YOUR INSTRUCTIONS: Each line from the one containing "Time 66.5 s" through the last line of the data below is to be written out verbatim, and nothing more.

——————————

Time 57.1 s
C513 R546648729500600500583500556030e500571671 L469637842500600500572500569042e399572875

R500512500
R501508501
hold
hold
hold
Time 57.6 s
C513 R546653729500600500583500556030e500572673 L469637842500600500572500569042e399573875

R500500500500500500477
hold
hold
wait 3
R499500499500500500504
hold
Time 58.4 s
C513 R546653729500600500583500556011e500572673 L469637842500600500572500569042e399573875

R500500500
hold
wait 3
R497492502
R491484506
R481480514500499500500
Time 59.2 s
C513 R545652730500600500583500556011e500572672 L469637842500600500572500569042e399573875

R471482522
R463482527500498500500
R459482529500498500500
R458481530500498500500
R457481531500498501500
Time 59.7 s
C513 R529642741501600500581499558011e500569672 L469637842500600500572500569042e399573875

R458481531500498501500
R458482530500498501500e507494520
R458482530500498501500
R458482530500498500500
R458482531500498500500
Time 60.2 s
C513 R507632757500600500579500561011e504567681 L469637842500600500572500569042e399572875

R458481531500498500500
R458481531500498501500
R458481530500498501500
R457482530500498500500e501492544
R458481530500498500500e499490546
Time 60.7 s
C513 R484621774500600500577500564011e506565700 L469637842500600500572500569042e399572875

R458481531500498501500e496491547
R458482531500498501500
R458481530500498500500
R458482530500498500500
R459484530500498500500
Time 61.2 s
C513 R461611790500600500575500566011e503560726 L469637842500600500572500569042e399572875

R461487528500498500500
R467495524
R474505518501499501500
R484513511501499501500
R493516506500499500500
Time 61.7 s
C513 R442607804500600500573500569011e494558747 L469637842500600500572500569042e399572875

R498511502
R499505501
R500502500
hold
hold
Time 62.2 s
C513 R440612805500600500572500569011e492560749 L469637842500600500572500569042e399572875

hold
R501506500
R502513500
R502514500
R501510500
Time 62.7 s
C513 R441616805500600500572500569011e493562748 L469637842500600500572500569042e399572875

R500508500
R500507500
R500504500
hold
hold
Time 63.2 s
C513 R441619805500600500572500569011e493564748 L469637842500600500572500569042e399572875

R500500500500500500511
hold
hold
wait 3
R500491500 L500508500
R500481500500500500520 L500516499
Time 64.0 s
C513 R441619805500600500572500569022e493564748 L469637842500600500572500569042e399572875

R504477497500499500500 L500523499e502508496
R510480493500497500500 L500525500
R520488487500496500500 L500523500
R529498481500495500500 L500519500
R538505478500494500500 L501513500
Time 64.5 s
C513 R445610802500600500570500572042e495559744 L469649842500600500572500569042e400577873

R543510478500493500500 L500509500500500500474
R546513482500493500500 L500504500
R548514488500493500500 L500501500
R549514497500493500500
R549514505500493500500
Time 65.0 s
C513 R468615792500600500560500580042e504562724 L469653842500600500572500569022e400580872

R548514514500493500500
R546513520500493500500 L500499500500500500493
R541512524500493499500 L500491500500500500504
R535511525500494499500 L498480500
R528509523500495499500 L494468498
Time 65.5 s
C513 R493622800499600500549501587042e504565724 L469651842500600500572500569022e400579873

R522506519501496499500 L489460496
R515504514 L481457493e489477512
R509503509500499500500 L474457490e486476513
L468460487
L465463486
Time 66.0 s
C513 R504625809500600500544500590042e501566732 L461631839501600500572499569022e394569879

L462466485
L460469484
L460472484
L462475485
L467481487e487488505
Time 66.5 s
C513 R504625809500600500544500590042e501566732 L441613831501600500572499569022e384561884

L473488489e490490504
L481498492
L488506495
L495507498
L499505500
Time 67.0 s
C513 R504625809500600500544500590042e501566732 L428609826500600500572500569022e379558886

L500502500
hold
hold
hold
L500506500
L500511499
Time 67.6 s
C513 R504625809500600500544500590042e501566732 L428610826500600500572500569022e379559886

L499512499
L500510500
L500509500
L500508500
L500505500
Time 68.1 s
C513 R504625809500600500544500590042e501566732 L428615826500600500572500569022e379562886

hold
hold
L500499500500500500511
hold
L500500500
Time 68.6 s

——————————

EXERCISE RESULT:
Time 66.5 s
C513 R504625809500600500544500590042e501566732 L441613831501600500572499569022e384561884

L473488489e490490504
L481498492
L488506495
L495507498
L499505500
Time 67.0 s
C513 R504625809500600500544500590042e501566732 L428609826500600500572500569022e379558886

L500502500
hold
hold
hold
L500506500
L500511499
Time 67.6 s
C513 R504625809500600500544500590042e501566732 L428610826500600500572500569022e379559886

L499512499
L500510500
L500509500
L500508500
L500505500
Time 68.1 s
C513 R504625809500600500544500590042e501566732 L428615826500600500572500569022e379562886

hold
hold
L500499500500500500511
hold
L500500500
Time 68.6 s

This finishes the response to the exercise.